ELEN4002/4012 Project by James Allingham and Paul Cresswell. Supervised by Prof. Scott Hazelhurst.
- Python 2.7 or higher
- NumPy
- TensorFlow
Optional (GPU support):
- NVIDIA CUDA 7.5
- cudNN 5.1
EpistasisNet can be run from the command line using either the python
or python3
commands.
There are a number of command line options which can be specified as shown bellow:
Flag | Default Value | Description |
---|---|---|
-file_in | Input data file location | |
-tt_ratio | 0.8 | test:train ratio |
-max_steps | 1000 | Maximum steps |
-train_batch_size | 100 | Training batch size |
-test_batch_size | 1000 | Testing batch size |
-log_dir | /tmp/logs/runx | Directory for storing data |
-learning_rate | 0.001 | Initial Learning rate |
-dropout | 0.5 | Keep probability for training dropout |
-model_dir | /tmp/tf_models/ | Directory for storing the saved models |
-write_binary | True | Write the processed numpy array to a binary file |
-read_binary | True | Read a binary file rather than a text file |
-save_model | True | Save the best model as the training progresses |
EpistasisNet expects input text files to be in the format provided by GAMETES. Note that the text files can be written to binary files by specifying the write_binary flag to be True.

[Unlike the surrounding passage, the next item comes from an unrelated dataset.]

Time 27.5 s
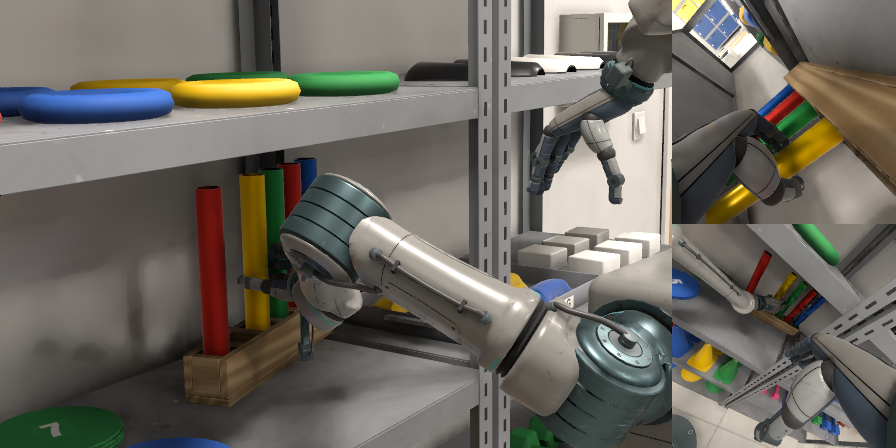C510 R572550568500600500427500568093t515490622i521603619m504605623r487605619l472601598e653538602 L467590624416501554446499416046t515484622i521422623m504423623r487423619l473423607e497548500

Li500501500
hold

The files for EpistasisNet are:
Directory | File | Description |
---|---|---|
data | convert_from_BEAM_format.py | Converts data in the format used by the BEAM tool to the GAMETES format |
data | convert_to_BEAM_format.py | Converts data in the GAMETES format to the BEAM format |
docs | style_guide.html | Google's Python style guide |
docs | MeetingMinutes/*.pdf | Minutes for various meetings held during the course of the projects |
src | GPU_off.sh | A shell script that turns off GPU usage for EpistasisNet (as well as other CUDA applications) |
src | GPU_on.sh | A shell script that turns on GPU usage for EpistasisNet (as well as other CUDA applications) |
src | convolutional_model.py | Module that supplies a convolutional model with pooling to test for epistasis on a GAMETES dataset |
src | data_batcher.py | Module that provides a single class: DataLoader, which manages reading of raw data and formatting is appropriately |
src | data_holder.py | Module that provides a single class: DataHolder, which manages reading of input files and storage of various data sets |
src | data_loader.py | Module that provides a single class: DataLoader, which manages reading of raw data and formatting appropriately |
src | linear_model.py | Module that supplies a convolutional model with pooling to test for epistasis on a GAMETES dataset |
src | model.py | Module that supplies a Model class which can be inherited from when creating models representing TensorFlow graphs |
src | nonlinear_model.py | Module that supplies a fully connected model with nonlinearities to test for epistasis on a GAMETES dataset |
src | pool_conv_model.py | Module that supplies a convolutional model with pooling to test for epistasis on a GAMETES dataset |
src | recurrent_model.py | Module that supplies a recurrent model with additional fully connected layers to test for epistasis on a GAMETES dataset |
src | run_model.py | Module that trains a TensorFlow model |
src | scaling_model | Module that supplies a convolutional model with pooling to test for epistasis on a GAMETES dataset - Best Model |
src | utilities.py | Module that provides a number of wrapper functions for TensorFlow |
tests | test_data_batcher.py | Module that provides test cases for the DataBatcher class |
tests | test_data_holder.py | Module that provides test cases for the DataHolder class |
tests | test_data_loader.py | Module that provides test cases for the DataLoader class |
tests | test_utilities.py | Module provides test cases for the utilities functions for building Tensorflow graphs |